- In office: 1952–1976
- Other post: Cadbury Professor of Theology (1946–1952)

Orders
- Ordination: 1933 (deacon) 1934 (priest) by Thomas Strong

Personal details
- Born: Hedley Frederick Davis Sparks 14 November 1908 Stoke Newington, County of London, United Kingdom
- Died: 22 November 1996 (aged 88) Canterbury, Kent, UK
- Education: St Edmund's School
- Alma mater: Brasenose College, Oxford

= Hedley Sparks =

British biblical scholar and Catholic priest

Hedley Frederick Davis Sparks, (14 November 1908 – 22 November 1996) was a British biblical scholar and Church of England priest. From 1946 to 1952, he was Cadbury Professor of Theology at the University of Birmingham. From 1952 to 1976, he was Oriel Professor of the Interpretation of Holy Scripture at the University of Oxford.

==Early life==
Sparks was born on 14 November 1908 in Stoke Newington, County of London. He was the only child of the Revd Frederick Sparks (1847–1908) and his second wife, Blanche Barnes. His father died 5 weeks before his son's birth, at the age of 61. He was educated at St Edmund's School, then an all-boys private school in Canterbury, Kent. His school fees and living costs were paid for by the Clergy Orphan Corporation. In February 1927, he successfully underwent an exam and interview to win a scholarship to Brasenose College, Oxford: he was the only candidate that year. He matriculated into Brasenose College in October 1927, and studied theology and music for the next three years. In 1930, he graduated from the University of Oxford with a first class honours Bachelor of Arts (BA) degree in theology; he did not sit the final exams for music.

His high class bachelor's degree won him the Senior Hulme Scholarship. This funded three further years of study and was usually used to fund a second degree. However, he chose to train for ordination and entered Ripon Hall, an Anglican theological college in 1930. He additionally studied Hebrew and Aramaic under G. A. Cooke, the Regius Professor of Hebrew, and Assyriology under Stephen Langdon.
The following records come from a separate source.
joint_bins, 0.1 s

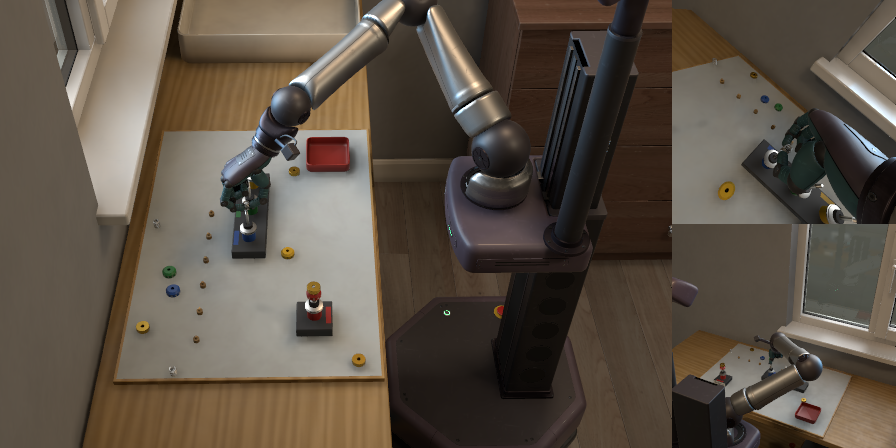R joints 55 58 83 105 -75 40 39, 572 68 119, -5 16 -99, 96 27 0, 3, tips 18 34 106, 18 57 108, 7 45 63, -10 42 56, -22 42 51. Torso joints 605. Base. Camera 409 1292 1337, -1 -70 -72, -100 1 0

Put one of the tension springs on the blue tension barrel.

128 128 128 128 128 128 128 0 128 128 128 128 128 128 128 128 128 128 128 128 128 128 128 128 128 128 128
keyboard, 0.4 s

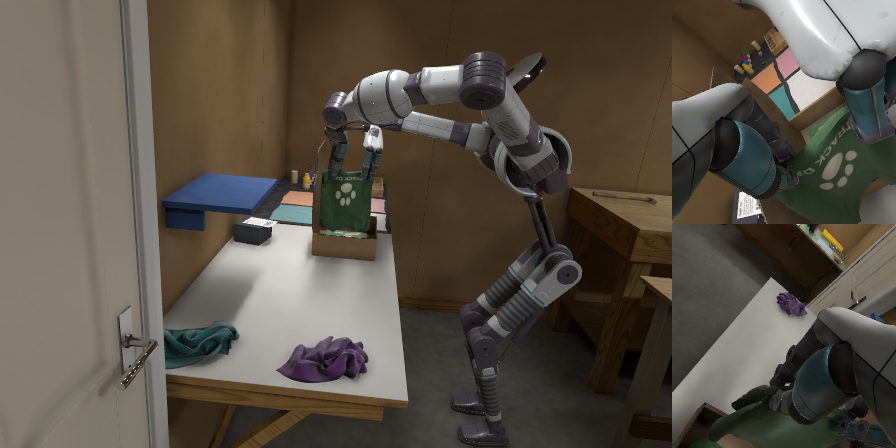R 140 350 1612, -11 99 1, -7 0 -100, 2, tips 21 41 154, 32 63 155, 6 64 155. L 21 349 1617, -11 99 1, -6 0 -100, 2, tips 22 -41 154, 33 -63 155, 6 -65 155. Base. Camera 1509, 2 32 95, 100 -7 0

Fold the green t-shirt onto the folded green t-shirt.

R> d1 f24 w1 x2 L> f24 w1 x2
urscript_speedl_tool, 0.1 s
In 1932, he spent the summer term at Marburg University in Germany where he studied under Rudolf Bultmann and Karl Budde.

==Career==
Sparks was ordained in the Church of England as a deacon on 24 September 1933 by Thomas Strong, the Bishop of Oxford, and as a priest in 1934. From 1933 to 1936, he combined his curacy at All Saints Church, Oxford, and a position as an honorary chaplain of Ripon Hall. Additionally, he assisted H. J. White with the production of a new version of the Vulgate New Testament between 1933 and White's death in July 1934. He resigned from Ripon Hall in 1936 because of the increasing influence of the Modern Churchmen's Union on the theological college.

In 1936, Sparks left Oxford and moved to Durham in the north of England. He was a lecturer in the theology at Durham University between 1936 and 1946. He specialised in teaching Christian doctrine and Patristics, and later also taught Hebrew. During World War II, he was additionally censor of Hatfield College and University College: the two colleges had been combined for the duration of the war.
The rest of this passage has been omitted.